Afinidad y organización

Para millones de personas, la jerarquía, esa verticalidad inmemorial como una pirámide y perenne como un dios, se aparece como poco menos que inderribable. Afortunadamente, conocemos una crónica histórica contrastante: sabemos que en Occidente han ocurrido alzamientos de esclavos, interpretaciones heréticas, fugas 'cimarronas', insurrecciones campesinas, protestas obreras, disidencias intelectuales. Es decir, que cada época ha contribuido a la historia de la disidencia humana con un 'contrapeso', individual o colectivo, que logró balancear al despotismo, la autocracia y el sometimiento. El contrapeso 'libertario' ha desplegado a lo largo de su más que centenaria historia prácticas organizativas y sentimentales; o sea, invenciones sociales. Y así como los prehistóricos inventaron la rueda y la agricultura, los griegos el concepto y el teatro, y los primeros cristianos el ideal de hermandad, así también los anarquistas inventaron lo suyo: la autogestión. 'Invento' que ingresa en el rango superior de las obras humanas, allí donde solemos incluir al juego, la fiesta y la melodía.
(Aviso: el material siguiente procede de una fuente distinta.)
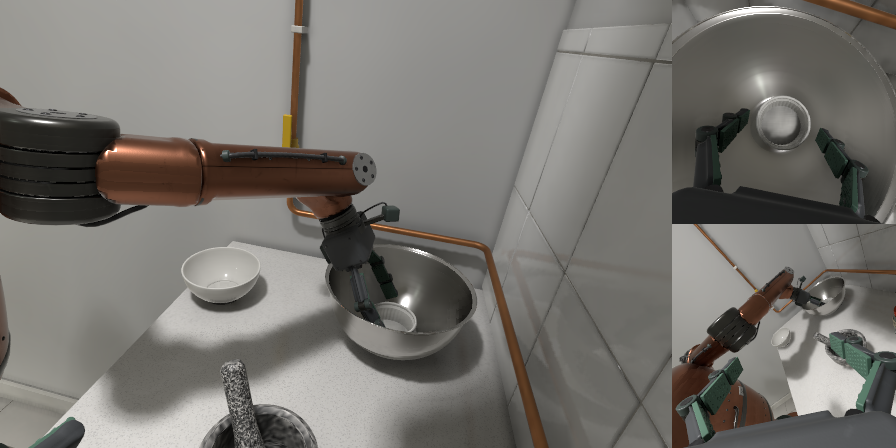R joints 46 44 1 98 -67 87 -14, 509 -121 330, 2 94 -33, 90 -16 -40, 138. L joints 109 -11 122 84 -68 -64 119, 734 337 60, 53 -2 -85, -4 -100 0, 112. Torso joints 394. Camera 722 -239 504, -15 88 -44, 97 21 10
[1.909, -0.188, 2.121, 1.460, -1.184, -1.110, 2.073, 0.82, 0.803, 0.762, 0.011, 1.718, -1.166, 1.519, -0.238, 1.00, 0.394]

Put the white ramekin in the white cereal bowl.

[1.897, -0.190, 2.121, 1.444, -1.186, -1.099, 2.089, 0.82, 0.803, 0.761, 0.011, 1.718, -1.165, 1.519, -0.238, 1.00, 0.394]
La palabra 'autogestión' no es grata. Desafina en la escucha, quizás a causa del retintín 'técnico' que es propio de los vocablos 'construidos'. Carece de la resonancia emancipatoria con que 'libertad', 'igualdad' o 'fraternidad' endulzaron al oído por dos siglos. Cuando yo fui iniciado en las ideas anarquistas, la palabra autogestión disponía de un enorme prestigio, aureolado por los logros de la época de la Guerra Civil Española, y por las no tan equivalentes pero afines experiencias de Yugoslavia y Argelia de comienzos de los años 60.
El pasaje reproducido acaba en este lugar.